Why do books have chapters? With this seemingly simple question, Nicholas Dames embarks on a literary journey spanning two millennia, revealing how an ancient editorial technique became a universally recognized component of narrative art and a means to register the sensation of time.

Dames begins with the textual compilations of the Roman world, where chapters evolved as a tool to organize information. He goes on to discuss the earliest divisional systems of the Gospels and the segmentation of medieval romances, describing how the chapter took on new purpose when applied to narrative texts and how narrative segmentation gave rise to a host of aesthetic techniques. Dames shares engaging and in-depth readings of influential figures, from Sterne, Goethe, Tolstoy, and Dickens to George Eliot, Machado de Assis, B. S. Johnson, Agnès Varda, Uwe Johnson, Jennifer Egan, and László Krasznahorkai. He illuminates the sometimes tacit, sometimes dramatic ways in which the chapter became a kind of reckoning with time and a quiet but persistent feature of modernity.

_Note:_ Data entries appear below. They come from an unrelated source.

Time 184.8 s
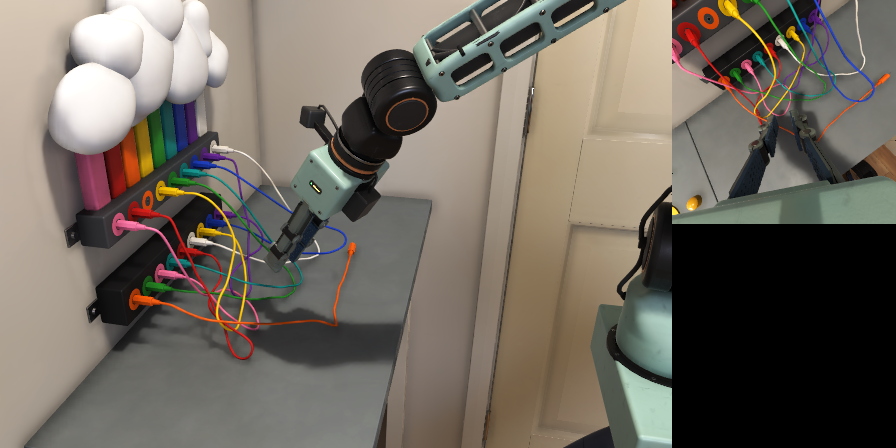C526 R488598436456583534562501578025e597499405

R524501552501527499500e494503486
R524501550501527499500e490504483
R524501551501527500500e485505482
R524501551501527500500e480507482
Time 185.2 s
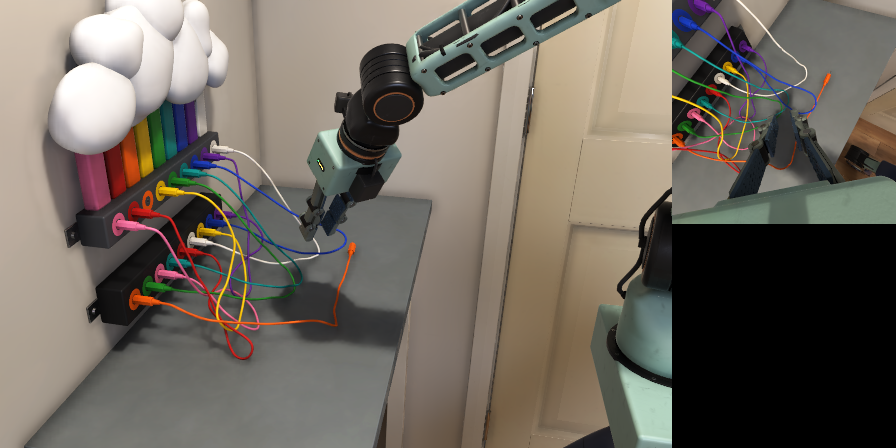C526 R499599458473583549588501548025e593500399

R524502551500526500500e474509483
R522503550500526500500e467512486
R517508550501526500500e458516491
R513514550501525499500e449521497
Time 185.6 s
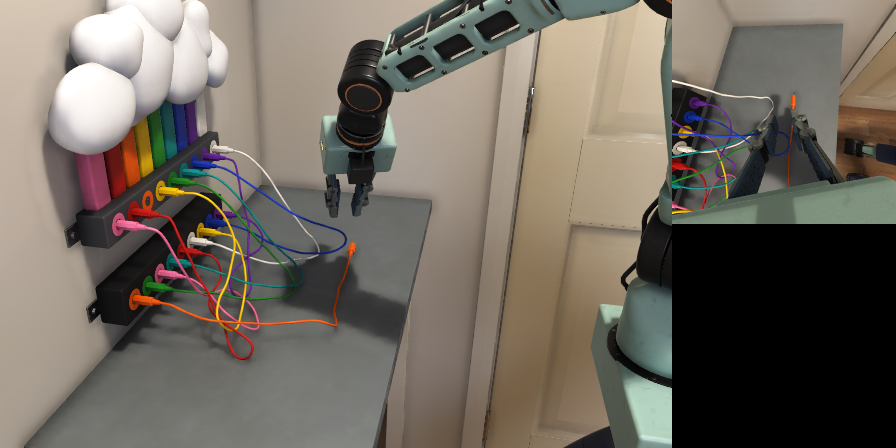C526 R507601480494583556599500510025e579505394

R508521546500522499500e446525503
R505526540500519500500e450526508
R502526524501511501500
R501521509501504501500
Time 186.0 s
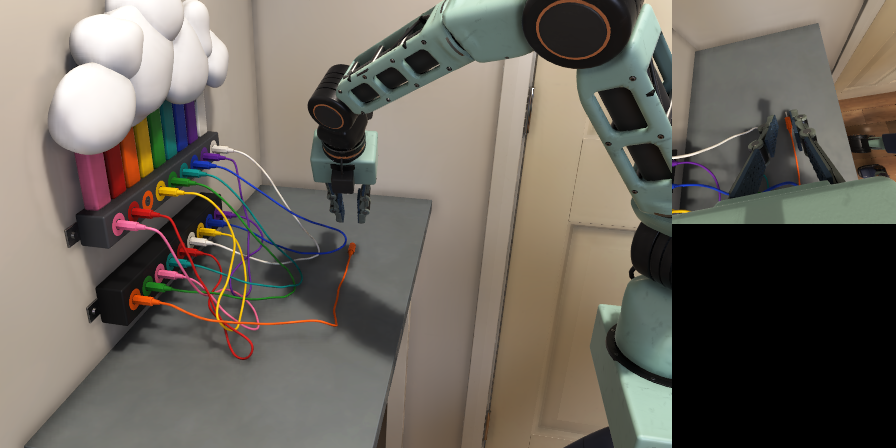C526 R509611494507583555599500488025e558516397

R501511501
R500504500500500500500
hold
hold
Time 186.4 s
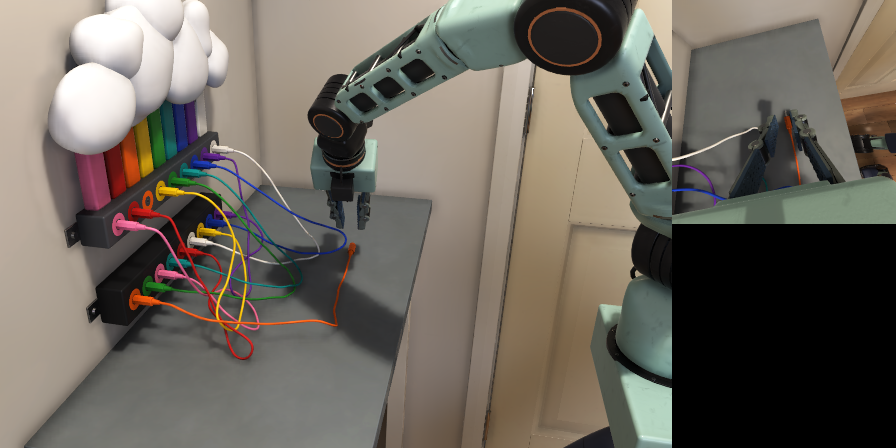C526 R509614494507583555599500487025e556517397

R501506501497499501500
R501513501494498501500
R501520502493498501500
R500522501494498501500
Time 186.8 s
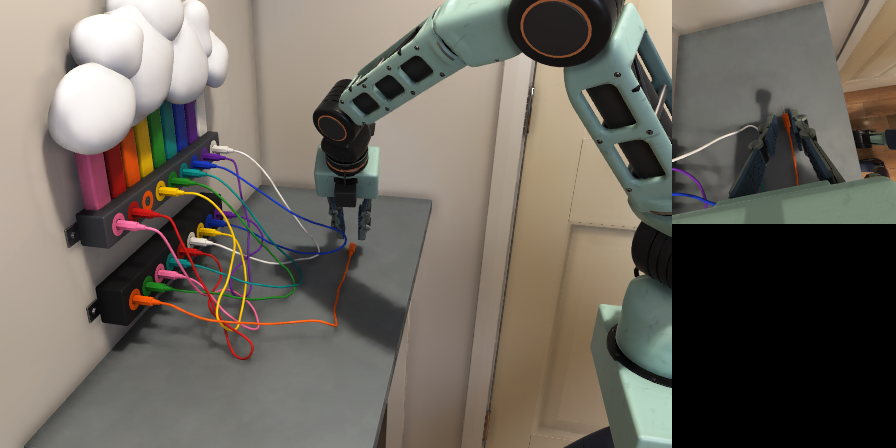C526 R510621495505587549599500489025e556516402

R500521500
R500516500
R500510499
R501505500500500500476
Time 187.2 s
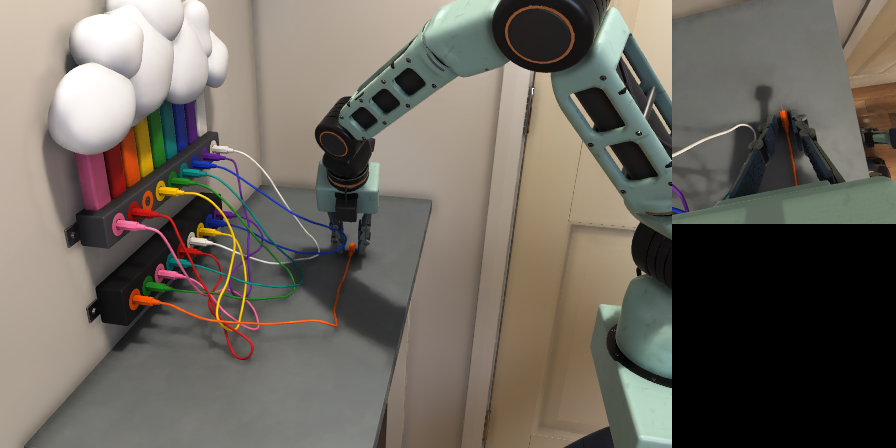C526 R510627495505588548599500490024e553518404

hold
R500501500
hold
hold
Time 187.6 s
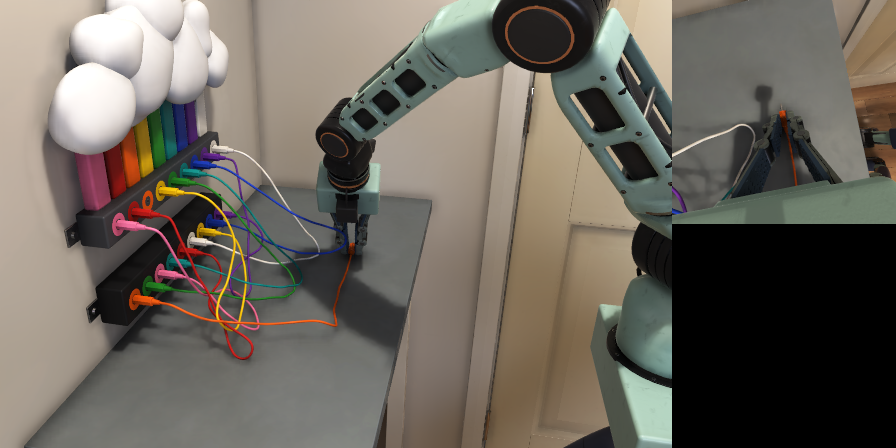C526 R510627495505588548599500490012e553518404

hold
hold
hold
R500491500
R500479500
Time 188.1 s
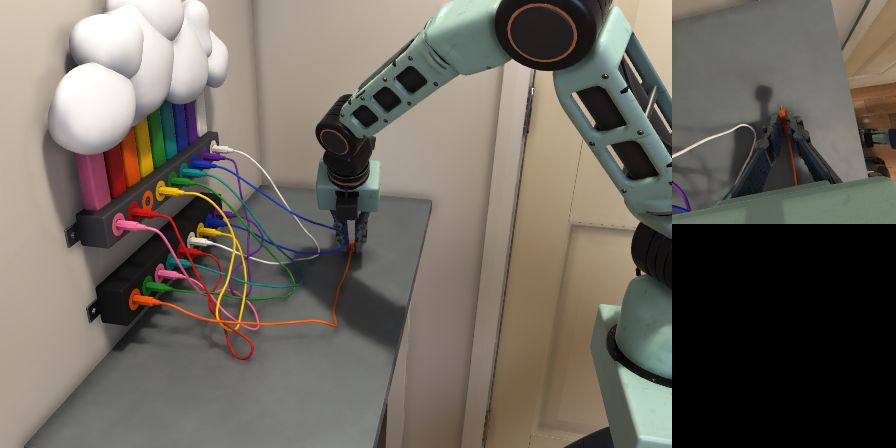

Ranging from ancient tablets and scrolls to contemporary fiction and film, The Chapter provides a compelling, elegantly written history of a familiar compositional mode that readers often take for granted and offers a new theory of how this versatile means of dividing narrative sculpts our experience of time.

Nicholas Dames is the Theodore Kahan Professor of Humanities at Columbia University and an editor in chief of Public Books. He is the author of The Physiology of the Novel: Reading, Neural Science, and the Form of Victorian Fiction and Amnesiac Selves: Nostalgia, Forgetting, and British Fiction, 1810–1870.